To Words and Beyond: Probing Large Language Models for Sentence-Level Psycholinguistic Norms of Memorability and Reading Times
arXiv:2603.12105v1 Announce Type: new Abstract: Large Language Models (LLMs) have recently been shown to produce estimates of psycholinguistic norms, such as valence, arousal, or concreteness, for words and multiword expressions, that correlate with human judgments. These estimates are obtained by prompting an LLM, in zero-shot fashion, with a question similar to those used in human studies.
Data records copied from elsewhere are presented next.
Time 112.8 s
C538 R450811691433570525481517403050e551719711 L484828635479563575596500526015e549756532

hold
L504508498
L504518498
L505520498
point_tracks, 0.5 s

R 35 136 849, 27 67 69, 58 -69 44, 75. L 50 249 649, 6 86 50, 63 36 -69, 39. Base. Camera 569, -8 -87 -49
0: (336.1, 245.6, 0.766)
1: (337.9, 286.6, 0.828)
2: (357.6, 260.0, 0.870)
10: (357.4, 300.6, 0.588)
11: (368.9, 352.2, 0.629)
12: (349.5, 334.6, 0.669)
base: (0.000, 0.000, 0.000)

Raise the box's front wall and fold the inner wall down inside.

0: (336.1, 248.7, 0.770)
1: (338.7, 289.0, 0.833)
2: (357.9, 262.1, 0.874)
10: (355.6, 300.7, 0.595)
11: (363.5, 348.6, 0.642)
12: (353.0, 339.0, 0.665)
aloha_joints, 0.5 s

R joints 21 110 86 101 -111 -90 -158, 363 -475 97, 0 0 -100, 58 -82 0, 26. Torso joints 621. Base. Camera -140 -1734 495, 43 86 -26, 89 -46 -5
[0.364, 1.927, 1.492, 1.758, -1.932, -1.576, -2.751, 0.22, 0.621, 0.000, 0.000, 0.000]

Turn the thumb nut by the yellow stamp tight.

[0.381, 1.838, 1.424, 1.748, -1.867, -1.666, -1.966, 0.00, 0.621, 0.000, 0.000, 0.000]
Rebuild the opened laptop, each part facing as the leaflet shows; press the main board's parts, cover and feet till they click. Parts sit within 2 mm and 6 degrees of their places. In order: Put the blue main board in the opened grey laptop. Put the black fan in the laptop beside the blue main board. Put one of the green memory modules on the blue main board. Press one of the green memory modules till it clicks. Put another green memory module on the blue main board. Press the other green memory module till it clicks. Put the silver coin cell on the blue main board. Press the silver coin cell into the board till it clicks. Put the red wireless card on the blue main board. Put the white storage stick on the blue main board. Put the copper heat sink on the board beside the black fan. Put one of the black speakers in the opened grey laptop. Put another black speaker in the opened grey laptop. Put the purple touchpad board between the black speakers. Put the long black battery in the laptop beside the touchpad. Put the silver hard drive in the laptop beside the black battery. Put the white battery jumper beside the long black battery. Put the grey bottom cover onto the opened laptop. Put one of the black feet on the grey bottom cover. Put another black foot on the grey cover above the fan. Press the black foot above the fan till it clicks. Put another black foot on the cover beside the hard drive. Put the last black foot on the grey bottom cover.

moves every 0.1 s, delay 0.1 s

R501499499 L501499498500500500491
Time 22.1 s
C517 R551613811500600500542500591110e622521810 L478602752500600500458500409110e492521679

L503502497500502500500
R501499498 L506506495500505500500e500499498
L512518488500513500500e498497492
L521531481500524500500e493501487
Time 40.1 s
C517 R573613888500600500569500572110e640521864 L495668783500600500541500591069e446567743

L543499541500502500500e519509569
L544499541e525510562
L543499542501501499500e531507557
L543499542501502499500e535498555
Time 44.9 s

Meanwhile, for other norms such as lexical decision time or age of acquisition, LLMs require supervised fine-tuning to obtain results that align with ground-truth values. In this paper, we extend this approach to the previously unstudied features of sentence memorability and reading times, which involve the relationship between multiple words in a sentence-level context. Our results show that via fine-tuning, models can provide estimates that correlate with human-derived norms and exceed the predictive power of interpretable baseline predictors, demonstrating that LLMs contain useful information a
arXiv:2603.12105v1 Announce Type: new Abstract: Large Language Models (LLMs) have recently been shown to produce estimates of psycholinguistic norms, such as valence, arousal, or concreteness, for words and multiword expressions, that correlate with human judgments. These estimates are obtained by prompting an LLM, in zero-shot fashion, with a question similar to those used in human studies. Meanwhile, for other norms such as lexical decision time or age of acquisition, LLMs require supervised fine-tuning to obtain results that align with ground-truth values. In this paper, we extend this approach to the previously unstudied features of sentence memorability and reading times, which involve the relationship between multiple words in a sentence-level context. Our results show that via fine-tuning, models can provide estimates that correlate with human-derived norms and exceed the predictive power of interpretable baseline predictors, demonstrating that LLMs contain useful information about sentence-level features. At the same time, our results show very mixed zero-shot and few-shot performance, providing further evidence that care is needed when using LLM-prompting as a proxy for human cognitive measures.
Executive Summary
This study explores the capabilities of Large Language Models (LLMs) in estimating psycholinguistic norms at the sentence level, specifically focusing on memorability and reading times. The authors investigate whether LLMs can produce reliable estimates of these norms through zero-shot or few-shot prompting, as opposed to requiring fine-tuning. The results indicate that while LLMs show promise in fine-tuning, their zero-shot and few-shot performance remains mixed. This underscores the importance of exercising caution when using LLMs as proxies for human cognitive measures. The study contributes to our understanding of the strengths and limitations of LLMs in estimating sentence-level features and has implications for the development of more effective language models in applications such as language teaching and therapy.
Key Points
- ▸ LLMs can estimate sentence-level psycholinguistic norms through fine-tuning, but not through zero-shot or few-shot prompting.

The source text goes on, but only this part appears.